Alez to byly czasy jakie piekne brzmienie kiedys i teraz odbieram je z wielkim zachwytem .Dziekuje Panie Sewerynie za te piekne wrazenia duchowe pozdrawiam i zycze duzo zdrowia
Cudowne wspomnienia, dziękuję Panu Panie Sewerynie
Przepiekne wspomnienia i przekaz bardzo smpatycznej siostry Krzysia ,,
Piekna rodzina, prawdziwi patrioci,,, dziekuje serdecznie..❤
Zabiła go Ameryka i to, że pojechał za żoną. Jaki dziwny los czasami zgotuje nam życie.

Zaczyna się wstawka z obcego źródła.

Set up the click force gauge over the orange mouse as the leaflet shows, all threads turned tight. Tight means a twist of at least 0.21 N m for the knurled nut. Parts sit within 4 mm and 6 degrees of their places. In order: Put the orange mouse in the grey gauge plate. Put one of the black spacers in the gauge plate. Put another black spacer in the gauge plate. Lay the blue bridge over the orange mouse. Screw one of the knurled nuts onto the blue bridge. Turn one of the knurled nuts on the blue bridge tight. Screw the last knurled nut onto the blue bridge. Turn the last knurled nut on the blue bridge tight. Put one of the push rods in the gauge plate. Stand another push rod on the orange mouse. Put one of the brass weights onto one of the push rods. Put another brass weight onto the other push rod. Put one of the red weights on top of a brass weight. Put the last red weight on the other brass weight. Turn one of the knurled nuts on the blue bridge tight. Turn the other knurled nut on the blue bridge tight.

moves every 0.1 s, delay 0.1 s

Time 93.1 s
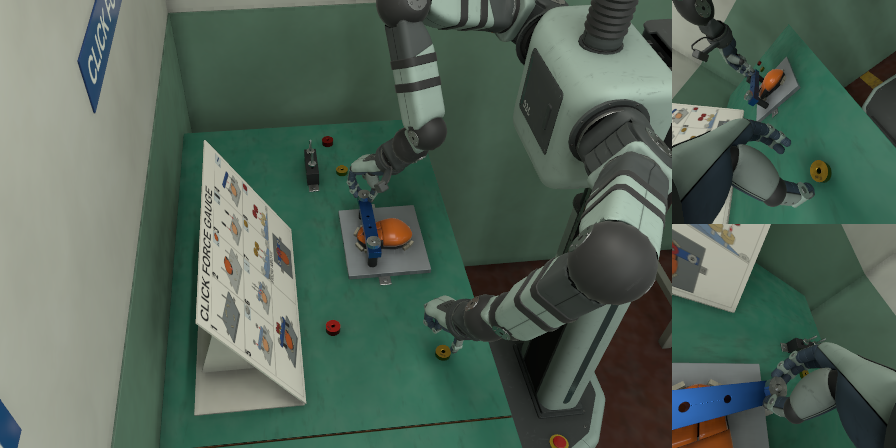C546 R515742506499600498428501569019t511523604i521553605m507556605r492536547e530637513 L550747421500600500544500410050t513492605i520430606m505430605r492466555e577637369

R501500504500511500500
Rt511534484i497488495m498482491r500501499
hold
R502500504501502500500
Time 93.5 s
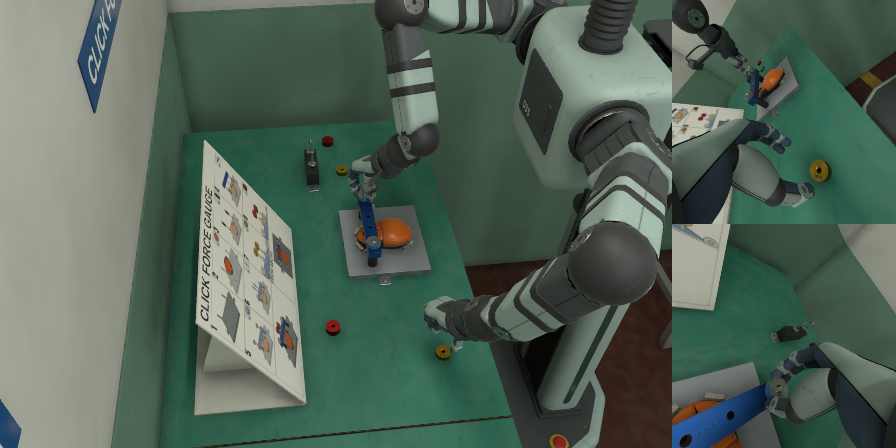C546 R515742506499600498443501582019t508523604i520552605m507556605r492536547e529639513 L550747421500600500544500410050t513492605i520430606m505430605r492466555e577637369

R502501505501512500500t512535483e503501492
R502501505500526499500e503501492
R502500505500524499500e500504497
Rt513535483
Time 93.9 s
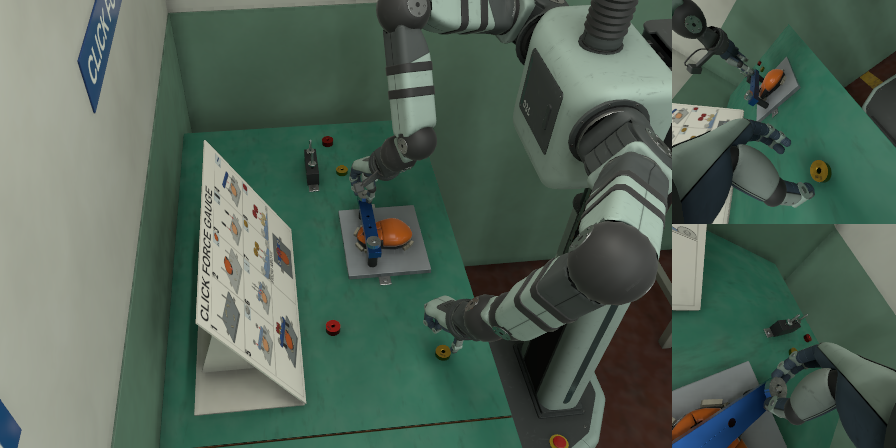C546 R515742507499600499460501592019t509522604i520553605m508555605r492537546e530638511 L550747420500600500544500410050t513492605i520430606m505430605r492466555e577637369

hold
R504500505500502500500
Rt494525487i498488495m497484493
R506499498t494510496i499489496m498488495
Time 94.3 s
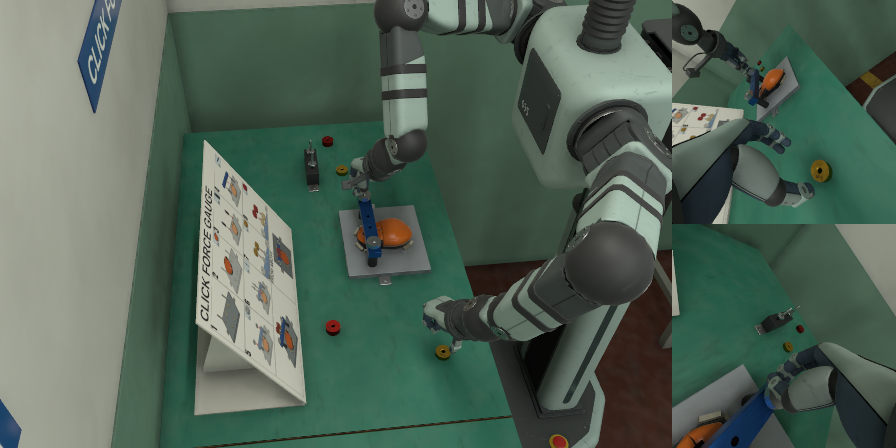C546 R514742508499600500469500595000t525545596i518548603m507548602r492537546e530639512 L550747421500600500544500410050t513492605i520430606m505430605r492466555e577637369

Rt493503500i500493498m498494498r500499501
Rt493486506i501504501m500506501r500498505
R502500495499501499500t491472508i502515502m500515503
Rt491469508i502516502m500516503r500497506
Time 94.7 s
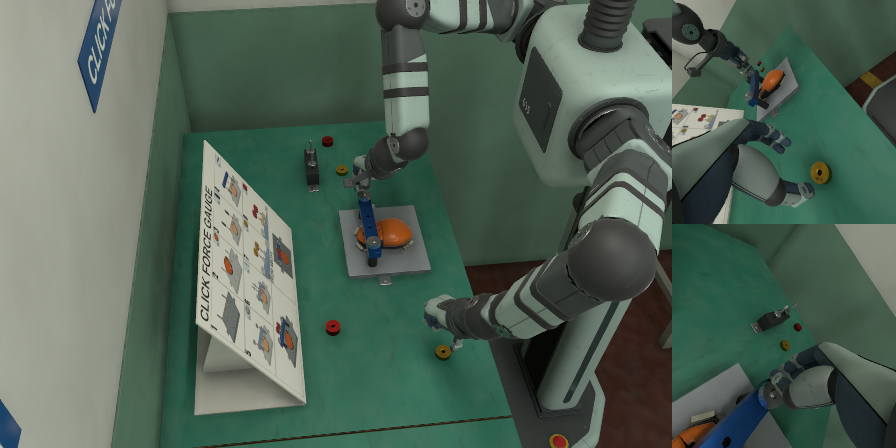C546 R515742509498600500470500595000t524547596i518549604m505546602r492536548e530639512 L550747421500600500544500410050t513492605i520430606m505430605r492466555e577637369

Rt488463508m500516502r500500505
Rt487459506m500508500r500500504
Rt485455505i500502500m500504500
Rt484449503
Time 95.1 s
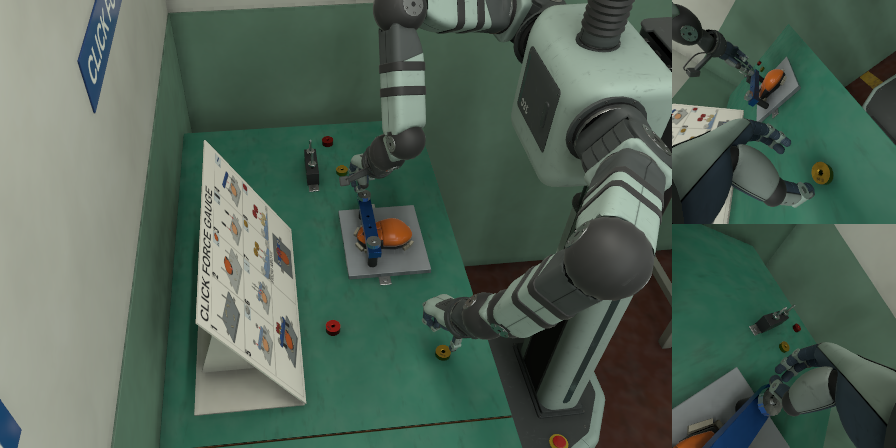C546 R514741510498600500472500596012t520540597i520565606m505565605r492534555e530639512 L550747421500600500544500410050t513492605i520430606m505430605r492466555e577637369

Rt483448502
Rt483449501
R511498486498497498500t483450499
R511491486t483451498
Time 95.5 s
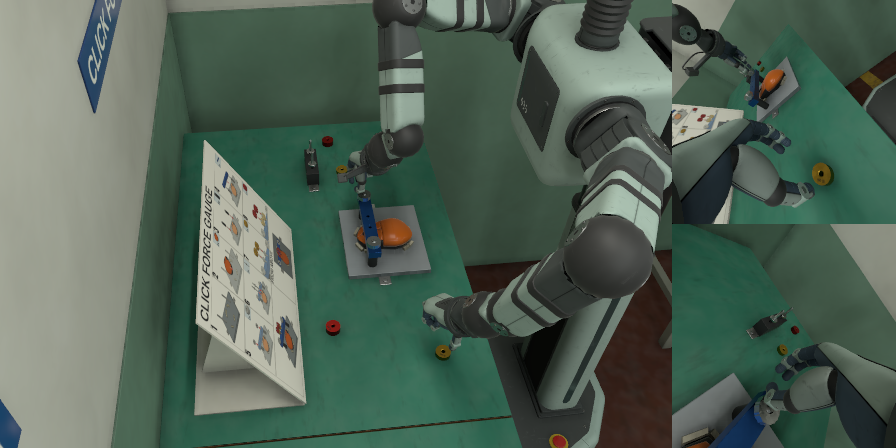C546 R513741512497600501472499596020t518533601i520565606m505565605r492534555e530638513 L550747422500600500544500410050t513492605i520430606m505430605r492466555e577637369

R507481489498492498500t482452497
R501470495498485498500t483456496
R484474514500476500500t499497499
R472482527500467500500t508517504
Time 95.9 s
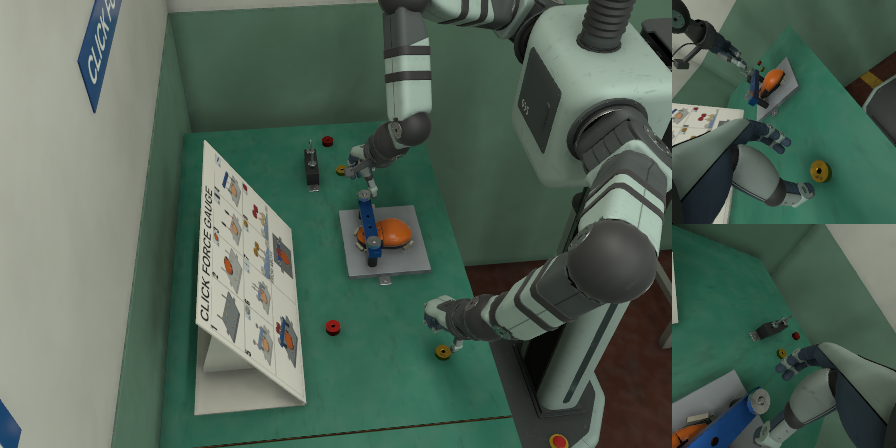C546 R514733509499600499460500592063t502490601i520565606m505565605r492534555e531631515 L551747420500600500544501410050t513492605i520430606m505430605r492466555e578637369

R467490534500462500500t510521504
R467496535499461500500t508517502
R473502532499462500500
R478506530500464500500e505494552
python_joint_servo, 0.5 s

Ten kto nie wyemigrował z kraju nie może zrozumieć Krzysztofa Klenczona. Ja rozumię że tęsknota do kraju była większa od wszystkiego, dlatego zaplanował powrót ale nie zdążył. Zostanie wiecznie młody dla tych co pamiętają. Wielki muzyk 🕯
Śmierć Krzysia Klenczona to wielka strata dla polskiej piosenki. Na zawsze pozostanie w naszej pamięci.
Warto było obejrzeć ten film i legendarnych muzyków czasów beztroskiej młodości, Trójmiasta i jego uroków. Serdeczne podziękowania Uczestnikom tego filmu "Tych wspomnień czar".
Krzysztof Klenczon był mistrzem i wielkim artystą , jest i zawsze będzie
Wielka strata dla polskiej piosenki. Niezwykła charyzmatyczna postać. Bardzo nam Go brakuje. Pozostanie w naszej pamięci na zawsze.
Oj Krzysiu. Nie wiesz jak bardzo tęsknimy za Twoją twórczością. Pamiętamy o Tobie.
Wspaniałe wspomnienia Seweryna i podziękowania im obojgu.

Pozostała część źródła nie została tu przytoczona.